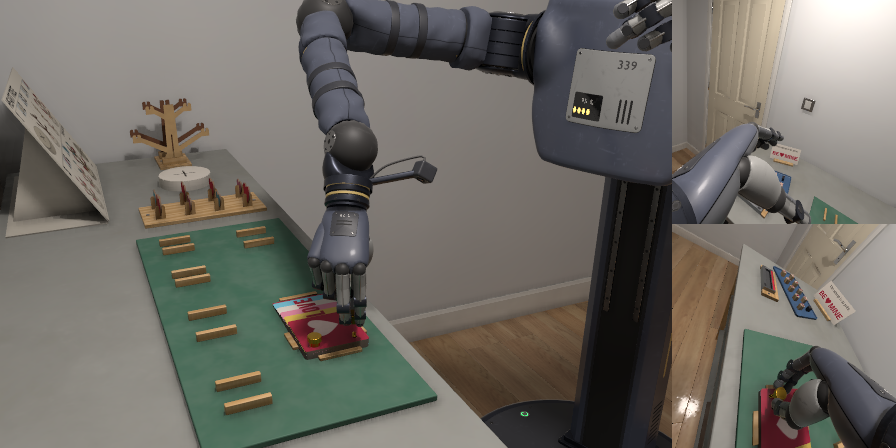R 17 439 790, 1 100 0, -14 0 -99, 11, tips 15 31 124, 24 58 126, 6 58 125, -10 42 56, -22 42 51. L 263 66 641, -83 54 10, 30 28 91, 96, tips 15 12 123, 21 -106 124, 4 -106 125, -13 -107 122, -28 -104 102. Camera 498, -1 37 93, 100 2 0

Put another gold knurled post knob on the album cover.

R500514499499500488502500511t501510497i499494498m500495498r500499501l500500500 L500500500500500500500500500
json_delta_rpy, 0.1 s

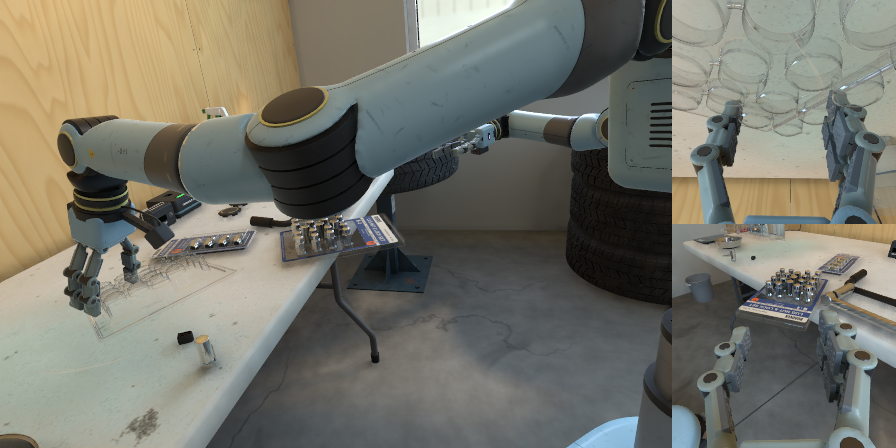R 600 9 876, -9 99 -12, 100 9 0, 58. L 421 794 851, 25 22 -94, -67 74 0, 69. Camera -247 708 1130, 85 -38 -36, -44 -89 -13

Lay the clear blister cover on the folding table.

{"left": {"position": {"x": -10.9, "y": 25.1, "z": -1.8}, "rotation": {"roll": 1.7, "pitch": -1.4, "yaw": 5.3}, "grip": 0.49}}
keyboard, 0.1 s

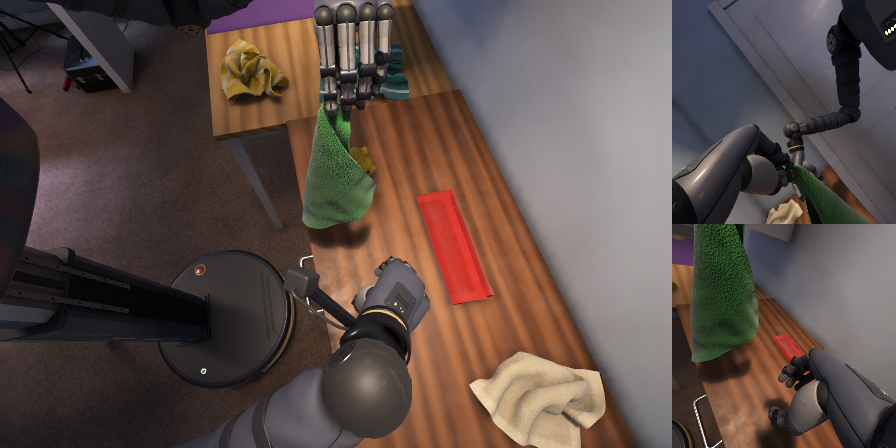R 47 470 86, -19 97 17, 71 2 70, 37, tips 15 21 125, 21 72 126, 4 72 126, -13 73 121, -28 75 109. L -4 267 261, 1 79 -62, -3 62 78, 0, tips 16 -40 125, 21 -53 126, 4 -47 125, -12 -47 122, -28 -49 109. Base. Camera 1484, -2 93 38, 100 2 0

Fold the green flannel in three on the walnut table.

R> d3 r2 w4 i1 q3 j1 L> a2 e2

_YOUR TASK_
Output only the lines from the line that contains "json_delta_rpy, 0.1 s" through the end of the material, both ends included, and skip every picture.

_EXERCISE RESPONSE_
json_delta_rpy, 0.1 s

R 600 9 876, -9 99 -12, 100 9 0, 58. L 421 794 851, 25 22 -94, -67 74 0, 69. Camera -247 708 1130, 85 -38 -36, -44 -89 -13

Lay the clear blister cover on the folding table.

{"left": {"position": {"x": -10.9, "y": 25.1, "z": -1.8}, "rotation": {"roll": 1.7, "pitch": -1.4, "yaw": 5.3}, "grip": 0.49}}
keyboard, 0.1 s

R 47 470 86, -19 97 17, 71 2 70, 37, tips 15 21 125, 21 72 126, 4 72 126, -13 73 121, -28 75 109. L -4 267 261, 1 79 -62, -3 62 78, 0, tips 16 -40 125, 21 -53 126, 4 -47 125, -12 -47 122, -28 -49 109. Base. Camera 1484, -2 93 38, 100 2 0

Fold the green flannel in three on the walnut table.

R> d3 r2 w4 i1 q3 j1 L> a2 e2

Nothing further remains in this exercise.